Legal Update Memo No. 60-2020 – New Special Education Guidance (K-12)

Download pdf: 60-2020 – New Special Education Guidance (DLM)

On September 30, 2020, the California Department of Education (“CDE”) released new guidance (“Guidance”) related to the provision of supports and services to students with disabilities during the COVID-19 pandemic.  While the Guidance addressed cohorts, distance learning, assessments, drafting emergency conditions offers in IEPs, and the social emotional wellness of students, this brief legal update highlights some of the more informative components of the Guidance.

We have received questions from clients asking if the reduced minimum days this school year allows for a unilateral reduction in specialized academic instruction (“SAI”) minutes in students’ IEPs.  For example, if a student’s school day used to be six hours and is now four hours, and a student’s operative IEP included SAI of 1200 minutes a week, could the local education agency (“LEA”) unilaterally interpret the student’s minutes to now be reduced, by operation of the adoption of the new minimum school day, to require only a proportionate number of SAI minutes, i.e. 800 minutes per week of SAI instead of 1200 minutes?  It appears that the CDE has taken the position that IEP service minutes, including SAI, must be implemented with fidelity as set forth in the operative IEP.  The CDE has this to say on the subject:

Do the requirements for distance learning and instructional minutes in the FY 2020-21 school year impact Specialized Academic Instruction on a student’s IEP?

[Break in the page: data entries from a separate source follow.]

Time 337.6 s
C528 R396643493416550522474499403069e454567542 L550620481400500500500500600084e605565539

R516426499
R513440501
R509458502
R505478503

Specialized Academic Instruction (SAI) in a student’s IEP (including minutes), like all aspects of the IEP, is determined by the IEP team.  SAI is an instructional service and individualized based on student need.  LEAs are required to implement IEPs.

Therefore, when an LEA reduces its minimum day, they must either implement SAI as written in the IEP, or gain consent to an amendment to that IEP to change those minutes.[1]

In addition, the Guidance clarifies that cohort rules for special education students this year during distance learning apply to students who are ages 18-22:

Does the [California Department of Public Health “CDPH”] guidance related to cohorts apply to students age 18-22 participating in post-secondary programs that are provided through the K-12 school setting?

Yes.  LEAs may serve small cohorts of students with disabilities ages 18-22 consistent with the CDPH guidance.[2]

 The Guidance also addresses the subject of emergency condition offers within the IEP.  Recall that Senate Bill 98 added a requirement that IEPs include a description of services during emergency conditions.  Emergency conditions are outlined in Education Code section 46392 and include “fire, flood, impassable roads, epidemic, earthquake, the imminence of a major safety hazard as determined by the local law enforcement agency, and a strike involving transportation services to pupils provided by a non-school entity,” among other conditions.

The Guidance addresses, among other questions, when the emergency condition offer may be implemented:

Does an LEA need to wait 10 days before implementing the description of how the IEP will be implemented under emergency conditions IEP?

No.  If the LEA has good reason to believe that, due to emergency conditions [], instruction or services, or both, cannot be provided to the pupil either at the school or in person for more than 10 school days, the LEA may implement the provisions outlined in the description before 10 school days have elapsed.

 Please contact our office with questions regarding this Legal Update or any other legal matter.

The information in this Legal Update is provided as a summary of law and is not intended as legal advice.  Application of the law may vary depending on the particular facts and circumstances at issue.  We, therefore, recommend that you consult legal counsel to advise you on how the law applies to your specific situation.

 © 2020 School and College Legal Services of California

 All rights reserved.  However, SCLS grants permission to any current SCLS client to use, reproduce, and distribute this Legal Update in its entirety for the client’s own non-commercial purposes.

[1] Note that as of October 1, 2020, these minutes, when provided during distance learning, can now be entered with the service location of “Virtual Platform,” on Special Education Information System “SEIS.” More information about this may be found on the SEIS home page.